= Happy Birthday, Mr. Putin! =

2010 erotic calendar

Happy Birthday, Mr. Putin! is an English title of the erotic calendar, released by the Russian publishing house "Fakultet" for the 58th birthday of Vladimir Putin on 7 October 2010. The calendar features twelve female students of the Faculty of Journalism at Moscow State University (MSU), in erotic lingerie, each for every month, with a short message. The print run consisted of 50,000 copies.

In less than one day, the images from the calendar have been reposted from its original web source by several thousands Russian users of LiveJournal. A day after the calendar's release, six other students of the same university made an Internet version, critical of Putin, which received an online support. The calendar was followed by a lampoon version with the heads of Russian politicians imposed on original female bodies. Other versions include that dedicated to the end of Valentina Matviyenko's gubernatorial tenure. A calendar, inspired by the original version, was also made for the Mayor of Omsk.

==Original calendar==
The student girls for the calendar were selected via social network by one of the producers. The shootings lasted for three days and from over 10,000 shots thirteen were chosen. The girls are dressed in lacy lingerie and each page contains a speech balloon with the girl's name. The images were originally published on the LiveJournal page of Kristina Potupchik, a press-secretary of Russian youth movement Nashi. The movement, however, denied any connection with the calendar. According to calendar's producer Vladimir Tabak, the publishing house, which released the calendar, was established by the MSU students, who have never been the members of political youth organisations.

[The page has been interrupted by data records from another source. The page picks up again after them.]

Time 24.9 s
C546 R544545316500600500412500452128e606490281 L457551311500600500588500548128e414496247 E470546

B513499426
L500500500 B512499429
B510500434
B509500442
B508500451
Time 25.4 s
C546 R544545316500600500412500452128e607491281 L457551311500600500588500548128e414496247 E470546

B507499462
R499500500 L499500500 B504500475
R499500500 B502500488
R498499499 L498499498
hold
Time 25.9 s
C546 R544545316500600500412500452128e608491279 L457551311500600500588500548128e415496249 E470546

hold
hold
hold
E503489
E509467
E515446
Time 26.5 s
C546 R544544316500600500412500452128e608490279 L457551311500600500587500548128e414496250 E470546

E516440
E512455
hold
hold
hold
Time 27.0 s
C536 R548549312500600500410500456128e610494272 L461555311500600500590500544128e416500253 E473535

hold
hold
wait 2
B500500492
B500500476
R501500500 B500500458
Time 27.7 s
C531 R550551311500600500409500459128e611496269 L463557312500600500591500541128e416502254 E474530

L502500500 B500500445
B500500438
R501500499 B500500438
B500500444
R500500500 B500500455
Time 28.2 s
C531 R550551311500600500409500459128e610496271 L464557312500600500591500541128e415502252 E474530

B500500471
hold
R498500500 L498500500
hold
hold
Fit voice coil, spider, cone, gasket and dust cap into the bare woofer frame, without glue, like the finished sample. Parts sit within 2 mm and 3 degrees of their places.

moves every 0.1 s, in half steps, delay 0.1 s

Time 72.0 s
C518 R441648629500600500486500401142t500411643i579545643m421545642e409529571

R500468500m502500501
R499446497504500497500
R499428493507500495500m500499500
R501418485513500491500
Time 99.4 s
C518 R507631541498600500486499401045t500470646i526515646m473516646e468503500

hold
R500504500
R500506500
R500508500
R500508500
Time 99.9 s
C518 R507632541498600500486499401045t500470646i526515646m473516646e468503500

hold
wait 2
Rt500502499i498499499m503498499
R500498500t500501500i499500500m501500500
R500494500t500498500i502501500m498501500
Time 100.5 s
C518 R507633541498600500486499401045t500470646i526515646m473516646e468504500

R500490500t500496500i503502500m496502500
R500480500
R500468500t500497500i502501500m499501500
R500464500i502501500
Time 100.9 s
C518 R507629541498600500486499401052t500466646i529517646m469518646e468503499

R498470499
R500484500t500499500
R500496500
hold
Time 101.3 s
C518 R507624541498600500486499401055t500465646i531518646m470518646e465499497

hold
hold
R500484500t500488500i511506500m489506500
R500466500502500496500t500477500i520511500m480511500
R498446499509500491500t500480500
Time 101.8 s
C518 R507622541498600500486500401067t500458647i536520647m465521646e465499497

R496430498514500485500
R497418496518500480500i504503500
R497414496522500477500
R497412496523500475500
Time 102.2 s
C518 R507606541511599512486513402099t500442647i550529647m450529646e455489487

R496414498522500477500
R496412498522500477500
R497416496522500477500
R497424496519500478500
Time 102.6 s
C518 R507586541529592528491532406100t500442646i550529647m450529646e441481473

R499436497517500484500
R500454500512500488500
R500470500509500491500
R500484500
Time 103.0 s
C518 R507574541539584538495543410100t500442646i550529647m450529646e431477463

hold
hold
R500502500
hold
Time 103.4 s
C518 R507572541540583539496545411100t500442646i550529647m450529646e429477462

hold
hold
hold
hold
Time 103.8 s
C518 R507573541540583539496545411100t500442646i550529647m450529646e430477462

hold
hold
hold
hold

Each speech bubble text begins with "Vladimir Vladimirovich..." The messages are the following, starting from January: "Everyone would like a man like you", "How about a third go?" (referring to Putin's anticipated third presidential term), "The forest fires have been put out, but I'm still burning!" (referring to the 2010 Russian wildfires), "You are the best!", "I love you!", "Give me a ride on a Kalina!", "Would you take me as a co-pilot?", "Who else if not you?", "You only get better with the years", "You are my Premier", "I don't need a rynda. I need you" (referring to the internet meme "Putin's rynda") and "I want to congratulate you personally. Call 8-925-159-17-28".

==Alternative version==
The alternative oppositional version features female students dressed in black and with taped mouths in protest. The pages accommodate two months and bear critical questions. According to one of the students, Margarita Zhuravlyova, they "didn't have to think long to come up with questions; people ask these questions in their daily lives, at home, at work, in the streets and on public transportation". The alternative version was advertised through LiveJournal and Twitter. The alternative version features the following questions: "When will Khodorkovsky be released?", "OK with fools, but what about roads?" (referring to the popular saying "There are two troubles in Russia: the fools and the roads" attributed to various prominent Russian authors), "How will inflation affect the bribes?", "Freedom of assembly always and everywhere?", "Who killed Anna Politkovskaya?" and "When will the next terrorist incident occur"?

==Reactions==
The Moscow State University campus became divided into those supporting the alternative version and the other supporting the original calendar. The head of the MSU Faculty of Journalism Yelena Vartanova commented: "I think the calendar is quite frivolous but I don't see anything criminal in it. [...] It's a matter for their own conscience."

Putin's attitude was reportedly "indifferent"; according to Putin's spokesperson Dmitry Peskov, "[a]ll these questions have a right to exist and people have a right to ask them". Peskov also noted that "[t]his situation tells us about natural pluralism of opinions in our society and that it is important to have an active position in life, and such things should be encouraged unless they interfere with studies".